A sensação que existe, e que está enraizada em termos sociais, é que o Estado não corresponde ao que dele se espera perante o desporto, mas que o desporto e as suas organizações também estão longe de perceber o que podem esperar do Estado.
A experiência ensinou-nos que tem sido mais fácil enunciar o problema do que resolvê-lo. E, por isso, apreciamos tudo quanto, projectando o futuro desportivo do país não tem necessidade de recorrer apenas à lógica do patrocínio ou da tutela do Estado.
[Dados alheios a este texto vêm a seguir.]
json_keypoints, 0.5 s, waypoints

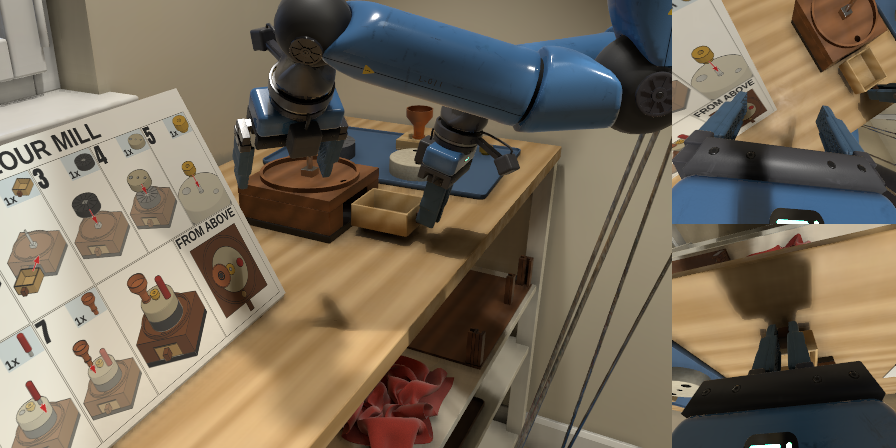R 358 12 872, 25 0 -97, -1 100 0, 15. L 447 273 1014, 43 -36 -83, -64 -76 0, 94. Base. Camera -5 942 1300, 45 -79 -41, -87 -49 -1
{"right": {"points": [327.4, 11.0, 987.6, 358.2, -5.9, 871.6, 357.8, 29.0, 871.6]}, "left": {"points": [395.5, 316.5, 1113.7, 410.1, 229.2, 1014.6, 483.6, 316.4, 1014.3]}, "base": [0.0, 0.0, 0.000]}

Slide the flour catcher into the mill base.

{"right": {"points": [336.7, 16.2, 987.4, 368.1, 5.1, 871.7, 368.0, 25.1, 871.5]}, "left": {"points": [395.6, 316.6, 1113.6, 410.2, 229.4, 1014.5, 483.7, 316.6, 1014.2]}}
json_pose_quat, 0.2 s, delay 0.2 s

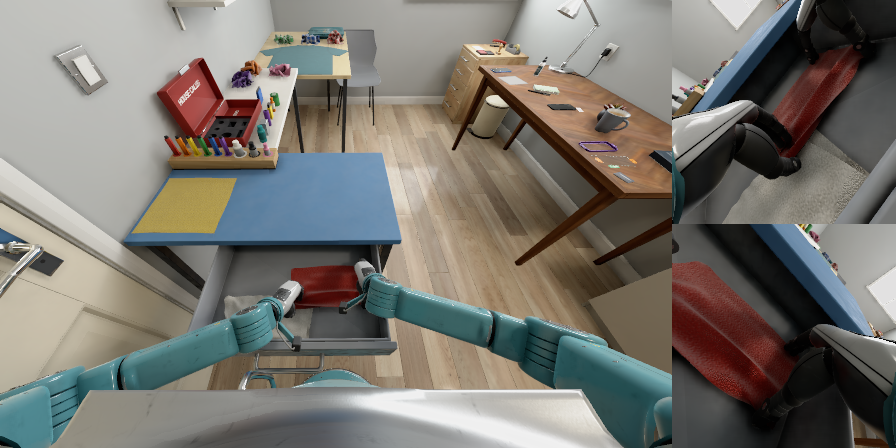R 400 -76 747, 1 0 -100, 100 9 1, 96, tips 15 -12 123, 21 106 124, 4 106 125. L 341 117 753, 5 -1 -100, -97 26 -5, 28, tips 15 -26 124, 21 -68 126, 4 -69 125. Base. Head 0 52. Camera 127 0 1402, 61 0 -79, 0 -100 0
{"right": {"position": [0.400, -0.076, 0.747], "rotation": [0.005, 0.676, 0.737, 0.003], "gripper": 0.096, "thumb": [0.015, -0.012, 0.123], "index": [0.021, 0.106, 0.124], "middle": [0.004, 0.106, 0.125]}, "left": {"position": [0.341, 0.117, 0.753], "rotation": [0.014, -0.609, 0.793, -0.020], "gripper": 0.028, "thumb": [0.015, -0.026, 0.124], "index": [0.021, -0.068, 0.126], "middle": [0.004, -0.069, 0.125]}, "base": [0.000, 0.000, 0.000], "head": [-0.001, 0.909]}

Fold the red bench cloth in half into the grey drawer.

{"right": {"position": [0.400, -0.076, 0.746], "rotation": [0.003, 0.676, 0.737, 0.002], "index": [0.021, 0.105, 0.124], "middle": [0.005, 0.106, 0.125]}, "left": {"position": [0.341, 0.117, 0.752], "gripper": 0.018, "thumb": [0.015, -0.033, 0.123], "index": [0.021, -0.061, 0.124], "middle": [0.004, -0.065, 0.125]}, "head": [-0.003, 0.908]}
O recente projecto de apoio à preparação olímpica celebrado entre quem é responsável por essa preparação (o Comité Olímpico de Portugal) e um conjunto de universidades portuguesas lideradas pela Faculdade do Desporto da Universidade do Porto rompe, esperamos que definitivamente, com a governamentalização da preparação olímpica e com o(s) governo(s) a meter(em)-se, onde não tinha(m) vocação, nem capacidade , impondo regras e procedimentos em nome de ser(em) a parte financiadora mais significativa.
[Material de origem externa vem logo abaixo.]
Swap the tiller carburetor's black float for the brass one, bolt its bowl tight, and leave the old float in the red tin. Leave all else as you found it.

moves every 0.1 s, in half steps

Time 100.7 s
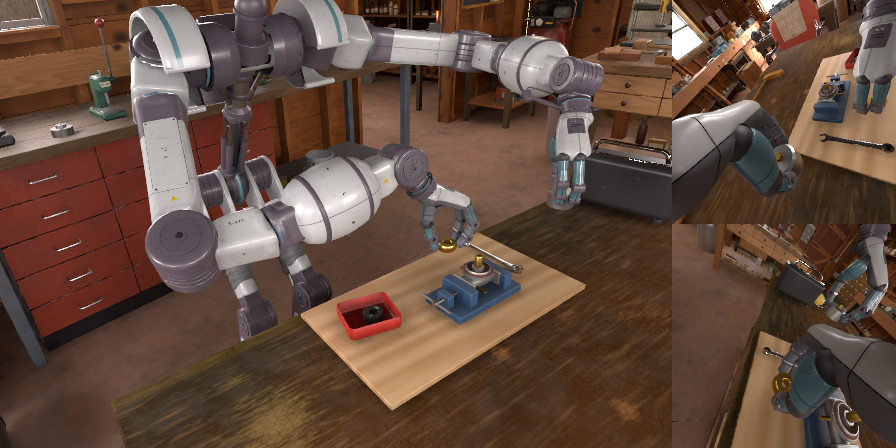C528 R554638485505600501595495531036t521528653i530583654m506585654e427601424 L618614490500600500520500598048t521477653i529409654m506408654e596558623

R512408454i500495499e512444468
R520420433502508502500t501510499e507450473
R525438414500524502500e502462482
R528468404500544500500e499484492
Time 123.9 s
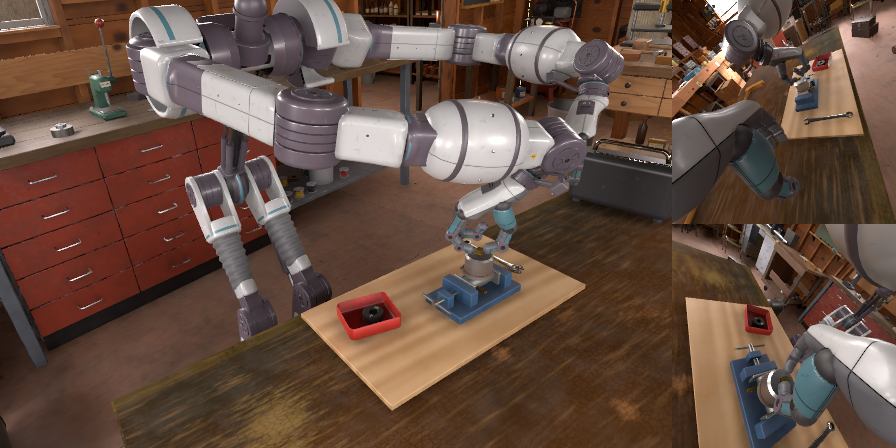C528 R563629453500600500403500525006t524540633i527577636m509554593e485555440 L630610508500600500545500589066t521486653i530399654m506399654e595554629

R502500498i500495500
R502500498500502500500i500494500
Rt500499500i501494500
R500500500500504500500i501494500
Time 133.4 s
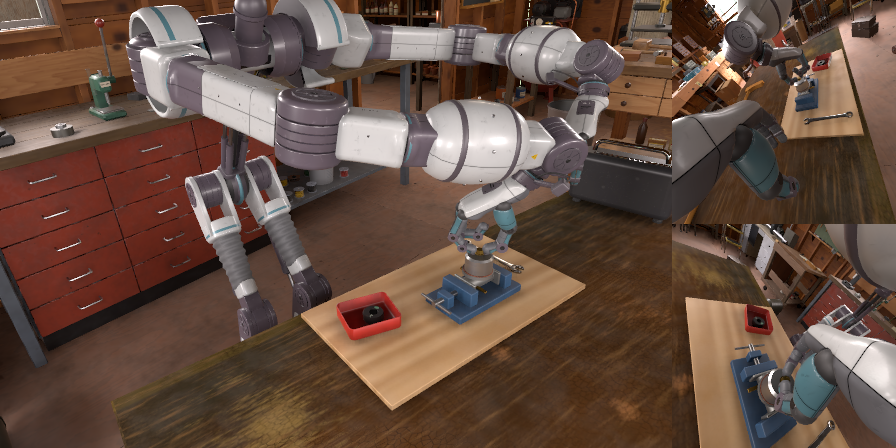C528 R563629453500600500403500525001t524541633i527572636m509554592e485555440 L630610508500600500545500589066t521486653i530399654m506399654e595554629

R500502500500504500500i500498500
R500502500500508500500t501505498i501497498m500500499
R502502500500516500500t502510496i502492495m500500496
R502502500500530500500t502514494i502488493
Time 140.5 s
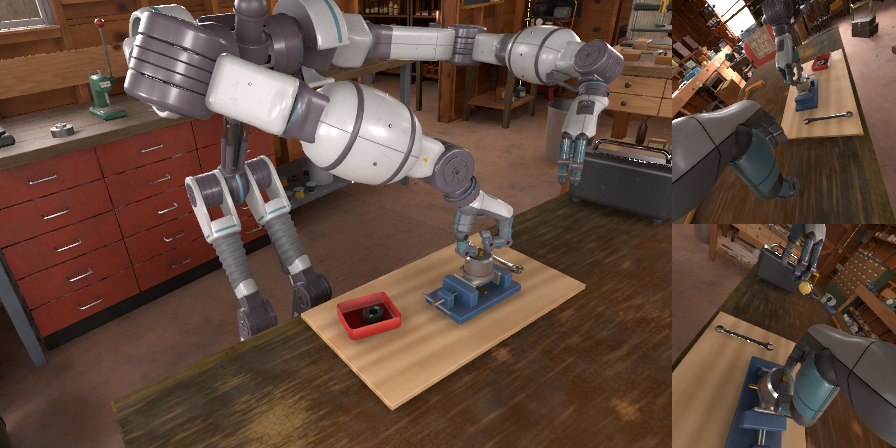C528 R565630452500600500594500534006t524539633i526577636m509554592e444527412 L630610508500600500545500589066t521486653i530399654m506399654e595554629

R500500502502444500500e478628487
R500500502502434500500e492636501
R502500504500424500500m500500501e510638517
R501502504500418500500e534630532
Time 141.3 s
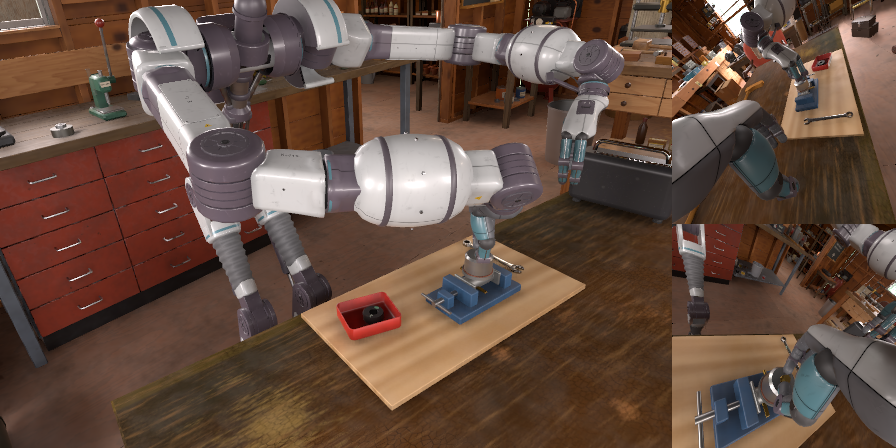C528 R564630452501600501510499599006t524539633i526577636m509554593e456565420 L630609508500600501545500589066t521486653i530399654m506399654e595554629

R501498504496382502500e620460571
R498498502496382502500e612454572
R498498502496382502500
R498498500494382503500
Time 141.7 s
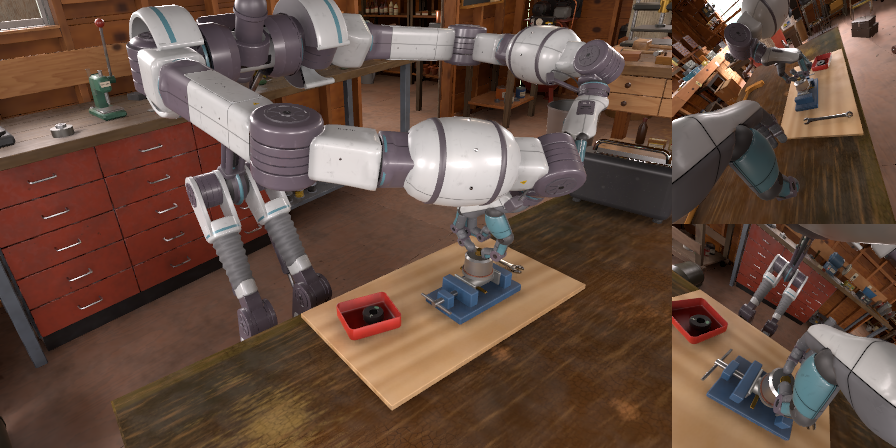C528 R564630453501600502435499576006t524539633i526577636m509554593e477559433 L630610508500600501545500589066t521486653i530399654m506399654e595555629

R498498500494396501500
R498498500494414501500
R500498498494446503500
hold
A preparação desportiva deve ser deixada a quem tem responsabilidades desportivas e capacidades técnicas e científicas.Ao Estado cabe contratualizar objectivos de participação desportiva de acordo com os meios de apoio que está disponível para conceder, avaliar os resultados desportivos alcançados e a boa aplicação dos apoios concedidos.
O acordo celebrado é um exemplo de uma nova mentalidade com a qual só temos a ganhar. Aproveitar recursos, capacidades e conhecimentos que o país possui e colocá-los ao serviço de um projecto nacional é romper com décadas de comodismo, de falta de iniciativa e de desperdícios. É deixar de esperar que um outro ( o Estado) faça aquilo que é sempre melhor feito por quem tem sensibilidade e conhecimento.
Um Estado “inteligente” devia ficar feliz por não ter estado na fotografia. Mas se ficou infeliz é porque ainda não percebeu qual deve ser o seu papel. Paciência.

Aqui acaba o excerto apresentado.